Ketentuan Pidana (Pasal 176) (1/2) Wajib Retribusi yang tidak melaksanakan kewajibannya sehingga merugikan keuangan Daerah diancam: 1. pidana kurungan paling lama 3 bulan atau 2. pidana denda paling banyak 3 kali jumlah Retribusi terutang yang tidak atau kurang dibayar.

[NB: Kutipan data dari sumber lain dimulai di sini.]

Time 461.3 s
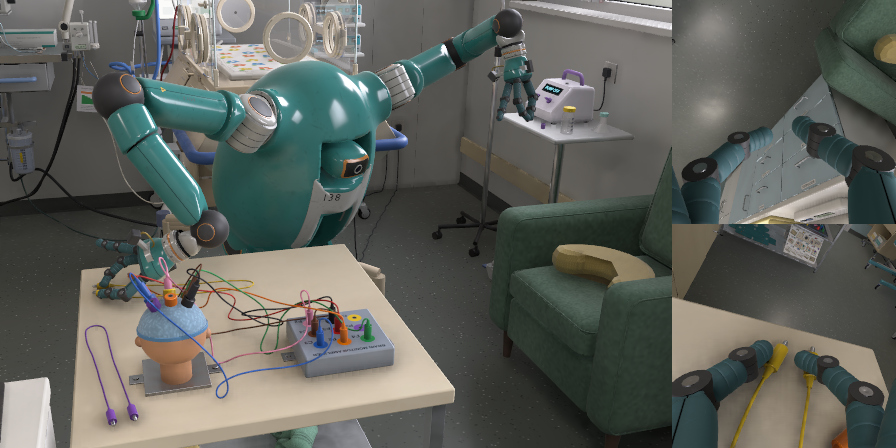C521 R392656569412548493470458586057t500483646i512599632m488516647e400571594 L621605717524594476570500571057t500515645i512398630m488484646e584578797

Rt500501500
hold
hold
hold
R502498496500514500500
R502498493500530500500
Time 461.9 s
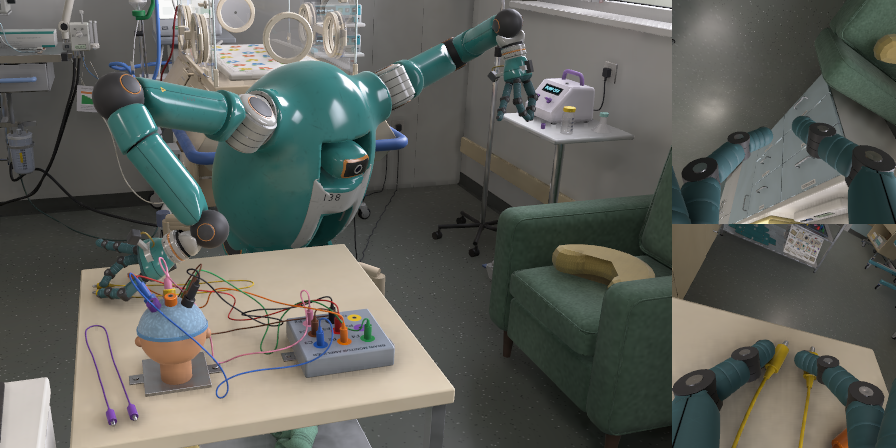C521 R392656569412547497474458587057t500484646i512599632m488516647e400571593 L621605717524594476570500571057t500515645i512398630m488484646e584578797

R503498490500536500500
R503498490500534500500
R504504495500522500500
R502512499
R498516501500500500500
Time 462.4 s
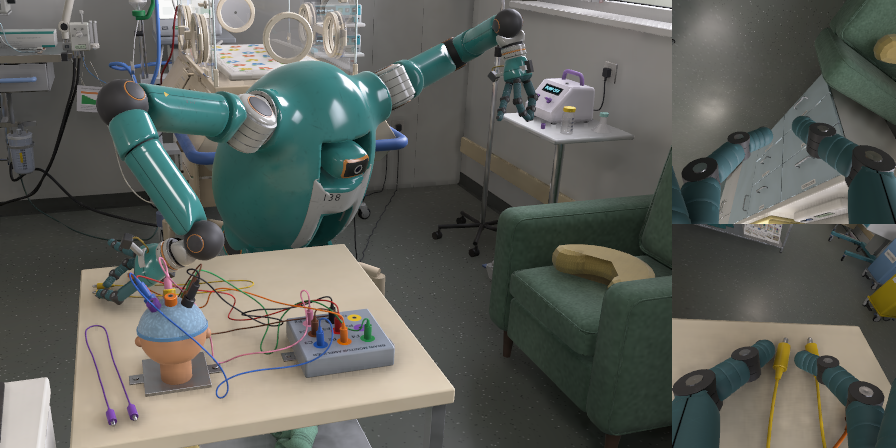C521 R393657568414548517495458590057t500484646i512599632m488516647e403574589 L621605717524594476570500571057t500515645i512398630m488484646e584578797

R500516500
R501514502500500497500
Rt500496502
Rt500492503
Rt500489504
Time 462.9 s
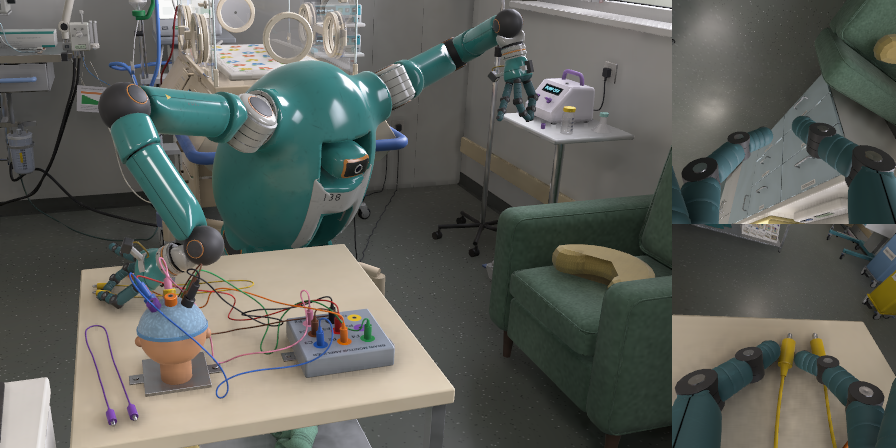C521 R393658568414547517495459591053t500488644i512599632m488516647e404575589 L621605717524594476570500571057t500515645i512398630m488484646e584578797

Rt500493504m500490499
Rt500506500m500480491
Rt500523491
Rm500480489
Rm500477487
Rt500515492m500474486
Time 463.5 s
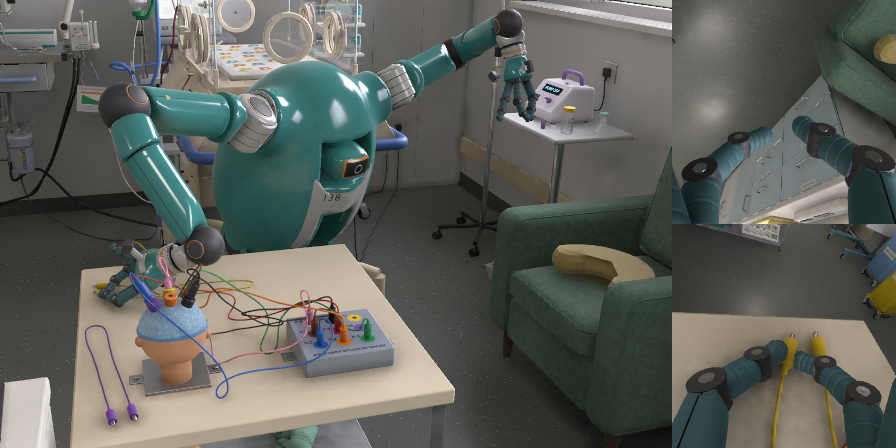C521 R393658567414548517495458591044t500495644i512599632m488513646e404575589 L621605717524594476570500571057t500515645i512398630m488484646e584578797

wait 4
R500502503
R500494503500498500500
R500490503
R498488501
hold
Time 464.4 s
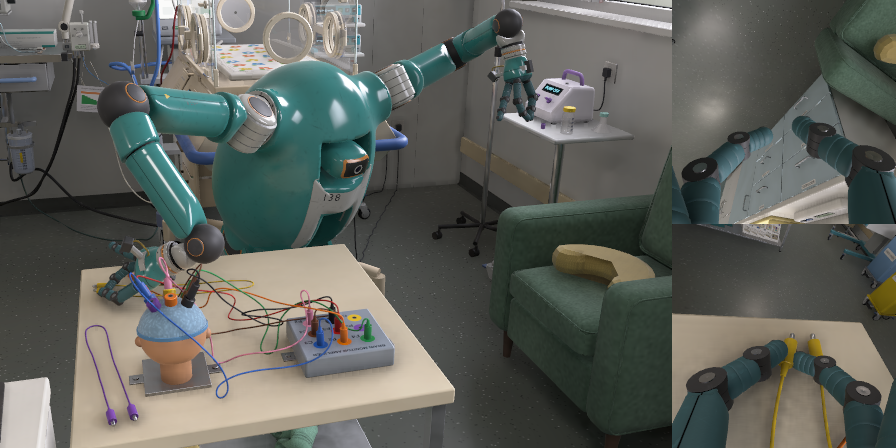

Ketentuan Pidana (Pasal 177) (2/2) 1. Pejabat atau tenaga ahli yang ditunjuk oleh Kepala Daerah yang karena kealpaannya tidak memenuhi kewajiban merahasiakan ( Pasal 172 ayat (1) dan ayat (2)) dipidana dengan: a. pidana kurungan paling lama 1 tahun dan b. pidana denda paling banyak Rp 4.000.000 2. Pejabat atau tenaga ahli yang ditunjuk oleh Kepala Daerah yang dengan sengaja tidak memenuhi kewajibannya atau seseorang yang menyebabkan tidak dipenuhinya kewajiban pejabat (Pasal 172 ayat (1) dan ayat (2)) dipidana dengan: a. pidana kurungan paling lama 2 tahun dan b. pidana denda paling banyak Rp 10.000.000 3. Penuntutan terhadap tindak pidana di atas hanya dilakukan atas pengaduan orang yang kerahasiaannya dilanggar. 4. Tuntutan pidana di atas sesuai dengan sifatnya adalah menyangkut kepentingan pribadi seseorang atau Badan selaku Wajib Retribusi, karena itu dijadikan tindak pidana pengaduan.